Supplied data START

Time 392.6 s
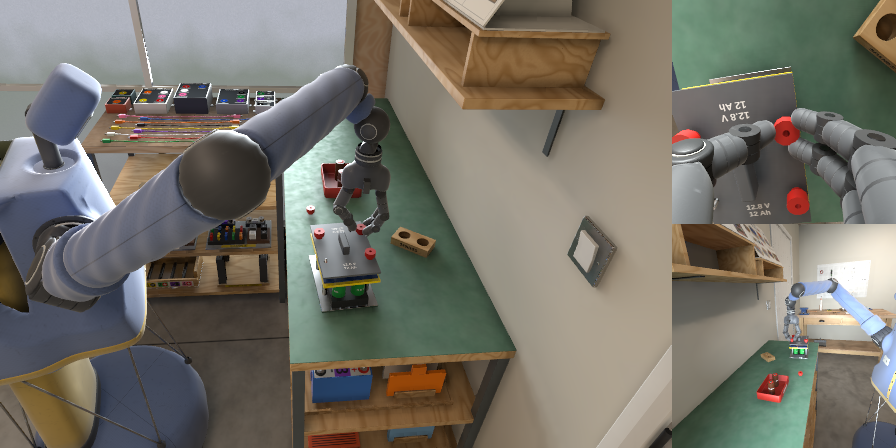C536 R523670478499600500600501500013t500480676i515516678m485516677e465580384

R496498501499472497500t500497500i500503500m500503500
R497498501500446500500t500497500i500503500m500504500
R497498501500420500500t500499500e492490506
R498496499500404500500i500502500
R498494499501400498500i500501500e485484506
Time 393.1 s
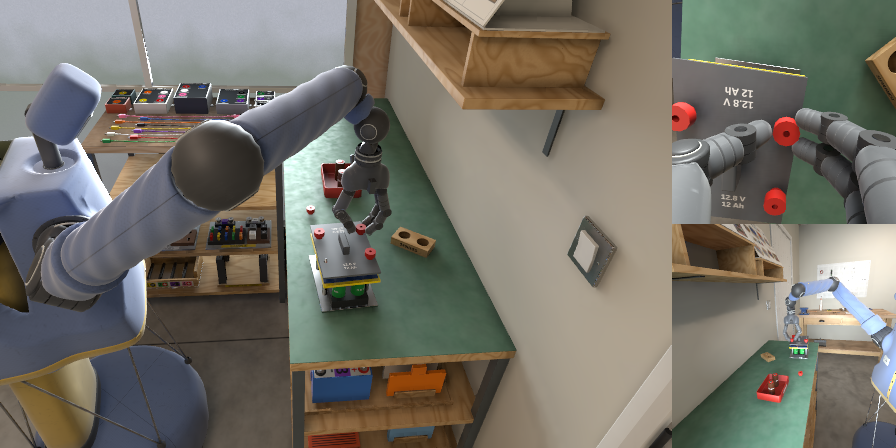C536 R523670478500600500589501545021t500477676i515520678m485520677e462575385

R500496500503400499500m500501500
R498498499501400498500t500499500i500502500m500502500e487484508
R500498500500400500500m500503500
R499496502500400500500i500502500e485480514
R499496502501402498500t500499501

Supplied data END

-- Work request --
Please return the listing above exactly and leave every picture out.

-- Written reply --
Time 392.6 s
C536 R523670478499600500600501500013t500480676i515516678m485516677e465580384

R496498501499472497500t500497500i500503500m500503500
R497498501500446500500t500497500i500503500m500504500
R497498501500420500500t500499500e492490506
R498496499500404500500i500502500
R498494499501400498500i500501500e485484506
Time 393.1 s
C536 R523670478500600500589501545021t500477676i515520678m485520677e462575385

R500496500503400499500m500501500
R498498499501400498500t500499500i500502500m500502500e487484508
R500498500500400500500m500503500
R499496502500400500500i500502500e485480514
R499496502501402498500t500499501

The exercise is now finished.